The A1 passes over a grade separated roundabout which provides access to a spur of the A14 west, which gives access, to the main A14 allowing travel to and from the west only. (This spur is occasionally mapped as an extension of A141.)
Traffic on the A1(M) and A14 to and from the south and east uses continuous flow slip roads 2–4 miles south of Brampton Hut to link the A1(M) to the A14. Previously, traffic from the A14 East and wishing to travel north would have used the former A14, northern spur (now A141/A1307) to access the A1(M) at Alconbury, which is now intended for local traffic only.

==Service station==
The service station at Brampton Hut includes a BP Connect filling station and truck park, a Brewers Fayre restaurant, Premier Inn hotel, McDonald's, Starbucks, Subway, Burger King and Wendy's.

==History==
The junction is named after the Brampton Hut Hotel, which was demolished in 1990. Brampton Hut had earlier been known as Creamer's Hut, which was well known in coaching days certainly before 1816. It was so called as it looked like a wooden hut on stilts. There was an inclosure award on the parish by the Brampton Inclosure Act 1772 (12 Geo. 3. c. 67 Pr.).

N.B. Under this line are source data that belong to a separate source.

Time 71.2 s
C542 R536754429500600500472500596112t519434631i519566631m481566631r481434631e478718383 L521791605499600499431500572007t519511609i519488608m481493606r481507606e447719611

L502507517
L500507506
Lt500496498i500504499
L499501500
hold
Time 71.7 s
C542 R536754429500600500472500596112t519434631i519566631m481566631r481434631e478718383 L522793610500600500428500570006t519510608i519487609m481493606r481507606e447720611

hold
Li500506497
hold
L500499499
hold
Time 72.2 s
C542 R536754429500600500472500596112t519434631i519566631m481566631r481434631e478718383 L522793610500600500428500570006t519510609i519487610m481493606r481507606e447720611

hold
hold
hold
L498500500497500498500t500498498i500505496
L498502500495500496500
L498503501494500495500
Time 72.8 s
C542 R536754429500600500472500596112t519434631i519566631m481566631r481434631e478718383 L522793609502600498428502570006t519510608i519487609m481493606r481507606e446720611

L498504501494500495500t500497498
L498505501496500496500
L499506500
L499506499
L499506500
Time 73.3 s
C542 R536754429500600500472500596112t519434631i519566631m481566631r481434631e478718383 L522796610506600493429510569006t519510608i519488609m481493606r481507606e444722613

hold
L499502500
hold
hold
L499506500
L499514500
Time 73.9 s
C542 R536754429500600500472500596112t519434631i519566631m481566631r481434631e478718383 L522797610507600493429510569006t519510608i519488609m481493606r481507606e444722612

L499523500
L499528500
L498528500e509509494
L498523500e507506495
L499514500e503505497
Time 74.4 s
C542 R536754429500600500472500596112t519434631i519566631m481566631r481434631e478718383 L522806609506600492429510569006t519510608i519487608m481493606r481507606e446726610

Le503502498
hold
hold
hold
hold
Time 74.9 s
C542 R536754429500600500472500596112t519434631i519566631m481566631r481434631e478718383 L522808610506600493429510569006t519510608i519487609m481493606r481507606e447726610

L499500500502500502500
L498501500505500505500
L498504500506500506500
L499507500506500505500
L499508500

The service station was opened in 1998, with hotels and restaurants gradually added over the next two decades. Traffic lights were added in 2006 to attempt to reduce the traffic jams on the A14 entering the junction from either side.

==Reconstruction in 2016-9==

The A14 Ellington to Fen Drayton section was largely completed by 2020, the A14 was rerouted to pass south of Huntingdon and southwest of the current Brampton Hut junction, with links to the A1(M) and A141 from the junction. The former route that used to run right through the outskirts of Godmanchester and Huntingdon has been downgraded to a local road. People living in Huntingdon had to endure numerous issues including the noise caused by the construction works and the effects that sleepless nights have on their private lives.